Todas as unidades de saúde que prestam assistência médica e são detentoras de arquivos de prontuários médicos são obrigadas a constituir uma Comissão de Revisão de Prontuários e uma Comissão Permanente de Avaliação de Documentos, tomando como base as atribuições estabelecidas na legislação arquivística brasileira.

30/5/2022

I – A definição legal de “prontuário médico”

1.  No início deste século, a resolução n. 1.638/02 do CFM - Conselho Federal de Medicina definiu prontuário médico como “o documento único constituído de um conjunto de informações, sinais e imagens registradas, geradas a partir de fatos, acontecimentos e situações sobre a saúde do paciente e a assistência a ele prestada, de caráter legal, sigiloso e científico, que possibilita a comunicação entre membros da equipe multiprofissional e a continuidade da assistência prestada ao indivíduo”  (Art. 1º – Grifou-se).

2. Trata-se de documento deontológico obrigatório e vinculante para os médicos e paramédicos, ex vi do art. 18 do Código de Ética Médica aprovado pelo CFM1.

II – As finalidades secundárias do prontuário médico

3. Além da finalidade primária, de servir de instrumento de assistência à saúde do paciente, cuja legitimidade (base legal) radica no “cumprimento de obrigação legal ou regulatória” prevista no art. 7º, inc. II, em combinação com o art. 11, inc. II, al. “a”, ambos da lei n. 13.709/18, que se autointitulou “LGPD - Lei Geral de Proteção de Dados Pessoais”, o segundo “Considerando” da resolução CFM n. 1.638/02 destacou as finalidades secundárias do prontuário médico, ao dizer que “é documento valioso para o paciente, para o médico que o assiste e para as instituições de saúde, bem como para o ensino, a pesquisa e os serviços públicos de saúde, além de instrumento de defesa legal”, finalidades essas que se legitimam, em princípio, com o “fornecimento de consentimento pelo titular” (LGPD, art. 7º, inc. I), ou, em se tratando de dados pessoais sensíveis, como o são os dados de saúde do paciente, quando este ou seu responsável legal “consentir, de forma específica e destacada, para finalidades específicas” (LGPD, art. 11, inc. I), afigurando-se, a gestão dos termos de consentimento prestados pelos pacientes, um grande desafio lançado pela LGPD aos médicos e gestores da saúde2.

III – A informatização dos prontuários médicos

4. Pois bem. No mesmo ano de 2002, preocupado com o volume exponencial de documentos médicos armazenados em papel nos estabelecimentos de saúde, em decorrência da obrigação legal de abrir prontuários médicos para todos os pacientes3, e servindo-se dos avanços da tecnologia da informação e das telecomunicações, que passaram a oferecer novos métodos de armazenamento e de transmissão de dados4, o CFM editou a resolução n. 1.639/02, que aprovou as "normas técnicas para o uso de sistemas informatizados para a guarda e manuseio do prontuário médico [...] possibilitando a elaboração e o arquivamento do prontuário em meio eletrônico” (Art. 1º).

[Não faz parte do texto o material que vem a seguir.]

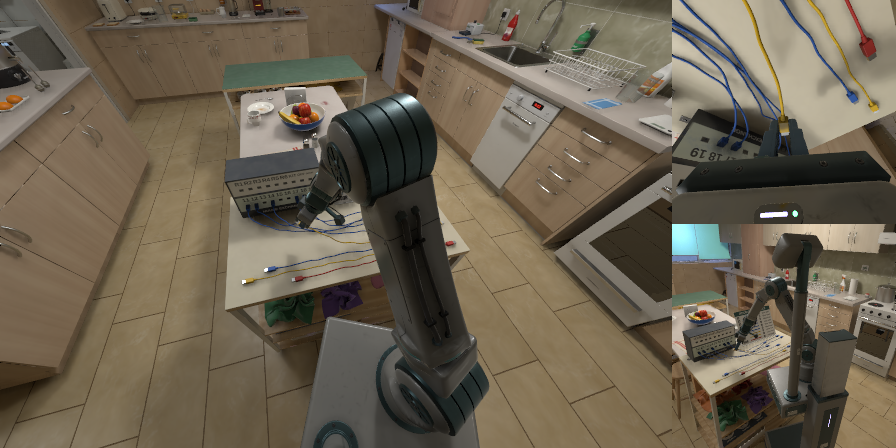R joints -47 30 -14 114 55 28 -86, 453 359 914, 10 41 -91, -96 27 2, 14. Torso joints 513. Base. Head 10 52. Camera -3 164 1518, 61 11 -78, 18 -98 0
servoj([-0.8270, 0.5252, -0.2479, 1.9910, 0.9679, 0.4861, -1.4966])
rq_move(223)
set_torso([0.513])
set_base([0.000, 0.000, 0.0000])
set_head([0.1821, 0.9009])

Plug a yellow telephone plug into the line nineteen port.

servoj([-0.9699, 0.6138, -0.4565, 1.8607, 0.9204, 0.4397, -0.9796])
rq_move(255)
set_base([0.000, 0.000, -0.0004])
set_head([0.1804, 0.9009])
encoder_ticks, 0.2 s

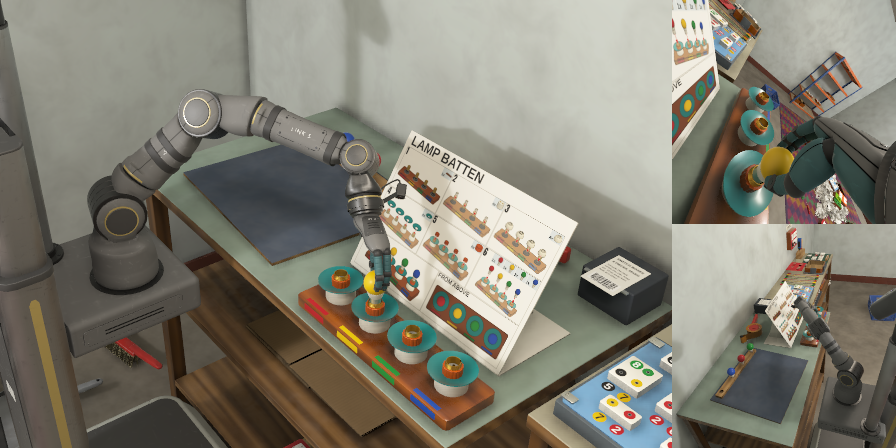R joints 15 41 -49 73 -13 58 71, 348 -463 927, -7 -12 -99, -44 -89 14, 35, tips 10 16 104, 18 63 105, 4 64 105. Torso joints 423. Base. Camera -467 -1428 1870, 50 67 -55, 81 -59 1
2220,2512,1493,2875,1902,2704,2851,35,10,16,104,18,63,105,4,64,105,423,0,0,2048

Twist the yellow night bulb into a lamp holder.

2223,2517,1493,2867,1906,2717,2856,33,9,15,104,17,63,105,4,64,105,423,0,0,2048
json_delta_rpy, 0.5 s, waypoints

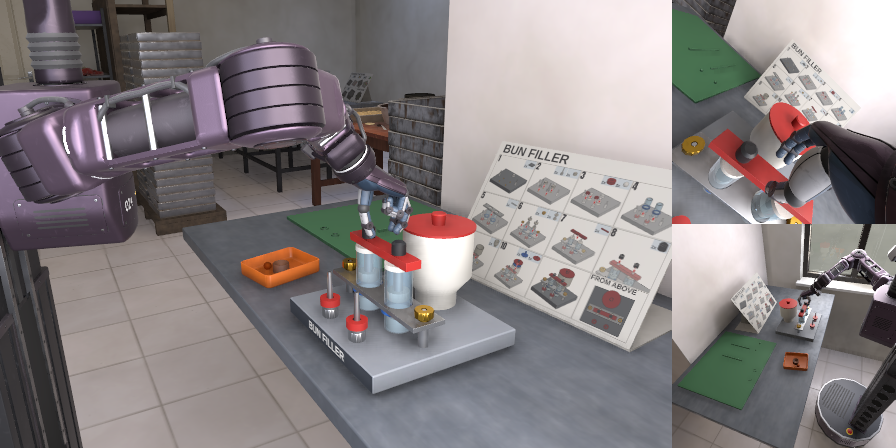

5. Não deixa de ser interessante observar que, no âmbito da administração pública federal, essa preocupação com o volume crescente de documentos oficiais arquivados em papel remonta à década de 60, quando, no governo do Presidente Costa e Silva, foi promulgada e por ele sancionada a lei n. 5.433/68, que “regula a microfilmagem de documentos oficiais e dá outras providências” (Grifou-se), posteriormente regulamentada, em segunda edição, pelo decreto n. 1.799/96.

6. Tecnologia hoje obsoleta, a microfilmagem, tanto quanto o é, por exemplo, a transmissão  de documentos em papel via telefac-símile, mais conhecido como “fax” – exemplos emblemáticos de como a tecnologia da informação em comunicação caminha a passos largos, em constante e vertiginosa evolução.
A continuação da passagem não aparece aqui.